Closed mouths don’t get fed is honestly one of my favorite phrases and how I try to model my life. How is anyone supposed to know how to help you or do anything for you if they do not know what you need or require? The answer is..they can’t. Holding in feelings and not sharing what can be done to help can harm many relationships, friendships, and partnerships. On a larger scale, it can be detrimental to a community in various ways. This article is going to lead you, the reader, through a scenario to show how not addressing needs and concerns had more than individual effects.
SCENARIO
A group of like-minded individuals is working on a project to better a low-income, marginalized community. The group is diverse and full of people with different ethnicities and backgrounds. There is only one person in the group that was born and raised in the community the group is helping. While the ideas of various group members sound helpful and creative, none of them are catered towards the community and address its immediate needs. Because the one person in the group that is from the community is shy and has a hard time speaking up, they remain quiet and let the rest of the group decide what should be done and to what extent. Months later once the project is finished, it is nice and all, but it did little to nothing to actually benefit the community. To make this example more clear, let’s say the community needed new donations of books to the local libraries or public schools and the group painted a mural about unity. Or they needed toiletries and clothes to be collected for local shelters and the group planted flowers as a beautification project. The things they did were nice and selfless, but they did not address the community’s needs. The group members who were actually knowledgeable about the community and knew what they needed could have spoken to prevent this from happening.

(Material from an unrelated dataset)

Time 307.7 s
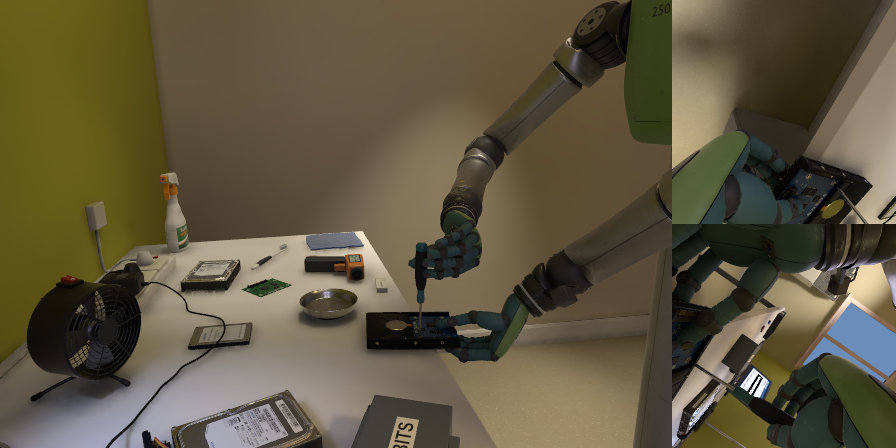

A reason that can stop people from stating needs and concerns is that they view the act of speaking up as aggressive and confrontational. We need to unlearn that mindset. Speaking up for yourself is a necessity, not just an option. The only way people can understand how to better assist you is by knowing what you need. Our society puts it in our heads that we need to be solely independent and never rely on anyone or anything, especially if you are a person of color whose family has struggled. People expect you to pick yourself up by your bootstraps and find your own way…yea, that’s a no. Like the late, great Bill Withers said, “we all need somebody to lean on…lean on me.” Not being able to speak on needs can affect people on an individual, community, and national level. You are not being aggressive or pushy by demanding that your needs are addressed. Holding it in can hurt physically and emotionally. It can break relationships with people. So I urge everyone that once a week, try to speak up for yourself or a group that needs it in some capacity. It doesn’t have to be about donating books or painting a mural. Start small and see your world change for the better.